Cette clause élimine de facto la précondition que voulait imposer l’actuel gouvernement israëlien demandant que les Palestiniens amènent désormais la preuve de leur engagement en commençant par remplir toutes leurs obligations avant qu’Israël ne soit contrainte à faire de même. Par exemple, l’élimination du terrorisme par les Palestiniens serait suivi des mesures israêliennes pour démenteler les implantations. Encore une fois, la mise en parallèle des obligations des deux parties est une véritable insulte dans le contexte actuel de terrorisme à outrance. De plus, il est assez évident que les Palestiniens prendront prétexte de cette clause pour justifier, à la construction de la moindre caravane par quelques individus isolés, de nouveaux actes de terreur. La construction de maisons en vieille ville de  Jérusalem –dont le sort n’est pas encore officiellement réglé) servira aussi, de façon évidente, de prétexte au terrorisme.
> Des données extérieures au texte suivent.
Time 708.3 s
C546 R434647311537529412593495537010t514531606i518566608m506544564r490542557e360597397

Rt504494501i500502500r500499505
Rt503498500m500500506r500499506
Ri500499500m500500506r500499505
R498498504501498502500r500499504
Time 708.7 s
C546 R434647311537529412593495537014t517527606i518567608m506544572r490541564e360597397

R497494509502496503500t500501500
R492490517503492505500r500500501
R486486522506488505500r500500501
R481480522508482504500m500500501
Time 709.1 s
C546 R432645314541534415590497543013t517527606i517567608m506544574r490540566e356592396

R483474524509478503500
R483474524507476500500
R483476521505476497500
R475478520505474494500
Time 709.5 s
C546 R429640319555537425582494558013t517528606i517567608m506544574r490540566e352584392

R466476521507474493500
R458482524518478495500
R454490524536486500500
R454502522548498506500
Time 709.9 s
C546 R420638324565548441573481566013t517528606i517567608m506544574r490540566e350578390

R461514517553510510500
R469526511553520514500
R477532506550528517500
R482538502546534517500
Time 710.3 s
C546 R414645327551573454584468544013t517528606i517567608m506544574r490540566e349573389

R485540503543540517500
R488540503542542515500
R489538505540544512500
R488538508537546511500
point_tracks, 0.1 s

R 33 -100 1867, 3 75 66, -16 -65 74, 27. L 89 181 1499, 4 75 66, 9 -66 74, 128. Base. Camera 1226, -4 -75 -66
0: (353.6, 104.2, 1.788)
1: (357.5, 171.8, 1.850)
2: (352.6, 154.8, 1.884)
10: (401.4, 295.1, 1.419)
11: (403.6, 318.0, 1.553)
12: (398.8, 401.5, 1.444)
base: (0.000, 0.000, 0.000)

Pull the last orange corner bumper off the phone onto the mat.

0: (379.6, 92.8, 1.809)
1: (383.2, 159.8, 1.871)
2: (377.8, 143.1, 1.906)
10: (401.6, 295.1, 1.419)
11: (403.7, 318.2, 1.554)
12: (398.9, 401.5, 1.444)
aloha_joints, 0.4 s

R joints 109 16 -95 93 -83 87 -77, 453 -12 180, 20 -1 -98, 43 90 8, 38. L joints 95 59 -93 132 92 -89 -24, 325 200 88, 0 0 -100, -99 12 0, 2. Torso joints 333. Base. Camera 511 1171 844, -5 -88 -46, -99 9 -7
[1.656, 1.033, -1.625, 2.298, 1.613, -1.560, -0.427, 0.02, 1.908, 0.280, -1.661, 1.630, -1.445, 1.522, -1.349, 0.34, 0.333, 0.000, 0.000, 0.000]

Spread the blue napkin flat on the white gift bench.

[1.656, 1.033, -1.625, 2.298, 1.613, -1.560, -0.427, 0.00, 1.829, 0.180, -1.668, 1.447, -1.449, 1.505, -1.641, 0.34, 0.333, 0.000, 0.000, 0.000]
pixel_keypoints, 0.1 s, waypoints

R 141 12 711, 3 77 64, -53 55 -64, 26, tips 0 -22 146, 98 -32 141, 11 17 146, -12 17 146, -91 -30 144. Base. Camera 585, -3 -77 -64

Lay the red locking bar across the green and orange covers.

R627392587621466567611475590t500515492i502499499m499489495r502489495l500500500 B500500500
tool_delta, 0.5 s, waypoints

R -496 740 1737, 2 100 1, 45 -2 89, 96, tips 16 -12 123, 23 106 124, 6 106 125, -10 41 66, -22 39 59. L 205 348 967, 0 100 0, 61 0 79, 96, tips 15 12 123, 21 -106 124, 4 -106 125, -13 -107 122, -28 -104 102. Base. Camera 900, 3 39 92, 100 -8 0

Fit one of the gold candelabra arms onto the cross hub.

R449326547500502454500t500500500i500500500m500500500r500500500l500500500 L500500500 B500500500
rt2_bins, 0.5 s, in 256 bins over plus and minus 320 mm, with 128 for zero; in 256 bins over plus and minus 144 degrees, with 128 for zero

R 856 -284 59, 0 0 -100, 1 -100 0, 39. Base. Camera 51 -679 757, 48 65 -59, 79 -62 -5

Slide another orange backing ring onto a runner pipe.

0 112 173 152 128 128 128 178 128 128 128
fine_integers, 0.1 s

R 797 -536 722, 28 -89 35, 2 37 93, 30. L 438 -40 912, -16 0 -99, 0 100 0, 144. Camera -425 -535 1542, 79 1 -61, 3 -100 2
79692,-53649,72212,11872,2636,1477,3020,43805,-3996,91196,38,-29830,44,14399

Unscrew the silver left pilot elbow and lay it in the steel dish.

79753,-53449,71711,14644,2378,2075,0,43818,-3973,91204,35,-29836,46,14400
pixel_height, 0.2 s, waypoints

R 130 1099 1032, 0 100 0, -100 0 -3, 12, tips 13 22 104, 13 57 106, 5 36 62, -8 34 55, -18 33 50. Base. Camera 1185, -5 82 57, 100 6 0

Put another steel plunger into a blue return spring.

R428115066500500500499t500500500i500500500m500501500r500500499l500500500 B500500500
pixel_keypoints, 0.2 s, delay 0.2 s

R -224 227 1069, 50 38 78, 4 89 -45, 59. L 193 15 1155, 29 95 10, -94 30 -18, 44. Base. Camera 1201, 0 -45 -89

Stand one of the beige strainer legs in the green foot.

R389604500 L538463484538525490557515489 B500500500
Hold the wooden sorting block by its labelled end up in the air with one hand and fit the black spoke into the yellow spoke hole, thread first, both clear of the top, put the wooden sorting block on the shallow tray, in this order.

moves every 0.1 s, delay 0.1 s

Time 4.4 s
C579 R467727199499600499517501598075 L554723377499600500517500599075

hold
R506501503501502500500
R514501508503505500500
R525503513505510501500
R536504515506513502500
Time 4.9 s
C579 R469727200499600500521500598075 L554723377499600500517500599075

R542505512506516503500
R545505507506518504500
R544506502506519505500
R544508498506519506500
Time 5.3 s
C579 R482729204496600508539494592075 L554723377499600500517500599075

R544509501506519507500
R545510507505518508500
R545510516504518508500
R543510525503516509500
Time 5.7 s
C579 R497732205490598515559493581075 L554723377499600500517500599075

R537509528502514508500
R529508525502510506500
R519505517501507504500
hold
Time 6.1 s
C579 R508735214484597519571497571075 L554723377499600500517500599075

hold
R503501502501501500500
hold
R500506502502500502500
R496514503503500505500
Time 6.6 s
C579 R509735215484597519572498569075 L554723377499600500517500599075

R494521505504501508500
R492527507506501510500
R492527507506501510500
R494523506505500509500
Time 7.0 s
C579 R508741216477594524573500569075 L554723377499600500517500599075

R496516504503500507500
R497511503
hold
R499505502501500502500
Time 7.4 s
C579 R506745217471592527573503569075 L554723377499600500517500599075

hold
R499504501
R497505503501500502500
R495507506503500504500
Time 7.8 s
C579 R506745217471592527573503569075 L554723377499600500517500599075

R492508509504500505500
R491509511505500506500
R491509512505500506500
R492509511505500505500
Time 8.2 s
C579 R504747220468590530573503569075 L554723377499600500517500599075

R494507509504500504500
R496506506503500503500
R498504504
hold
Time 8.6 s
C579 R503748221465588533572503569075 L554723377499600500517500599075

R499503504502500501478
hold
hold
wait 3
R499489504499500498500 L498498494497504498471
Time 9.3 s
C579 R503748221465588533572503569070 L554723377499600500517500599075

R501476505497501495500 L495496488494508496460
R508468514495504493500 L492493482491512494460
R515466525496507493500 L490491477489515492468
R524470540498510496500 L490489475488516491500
Etant donné que ces incidents seront désormais jugés par le Quartet, il est clair qu’Israël perd  ici sa souveraineté dans des questions à la fois politiques et militaires.

 

E.  Le  Quartet joue aussi un rôle majeur en :

- Intervenant « chaque fois que nécessaire » ("whenever the need arises") dans des négociations directes entre les parties, nullifiant ainsi un autre principe tenu sacré par la politique israëlienne depuis la fondation de l’état : les négociations directes.

 

- Élaborant un « calendrier réaliste » pour la progression du plan. (Determining "a realistic timetable" for progress. )

 

-       Apportant un soutien « efficace et pratique » à chaque étape de transition vers une souveraineté palestinienne, soit des tous les domaines d’activité –finances, administration etc– Une telle intervention est déjà en place.

 

-       Intervenant dans le parachèvement de la ‘solution finale’ (les mots sont assez mal choisis) comportant Jérusalem, les réfuhiés, et les implantations.

 

-       Contribuant à des efforts internationaux pour faciliter la réforme et la stabilité des institutions palestiniennes et de l’économie palestinienne », soit une intervention tout azymut dépossèdant un peu plus Israël d’un hypothètique échange économique avec les Palestiniens sans contrôle extérieur.

 

La feuille de route a pour but évident et honorable la mise en place d’un état palestinien indépendant. Simultanément, elle nie déjà symboliquement l’existence d’un autre état indépendant existant, l’état d’Israël.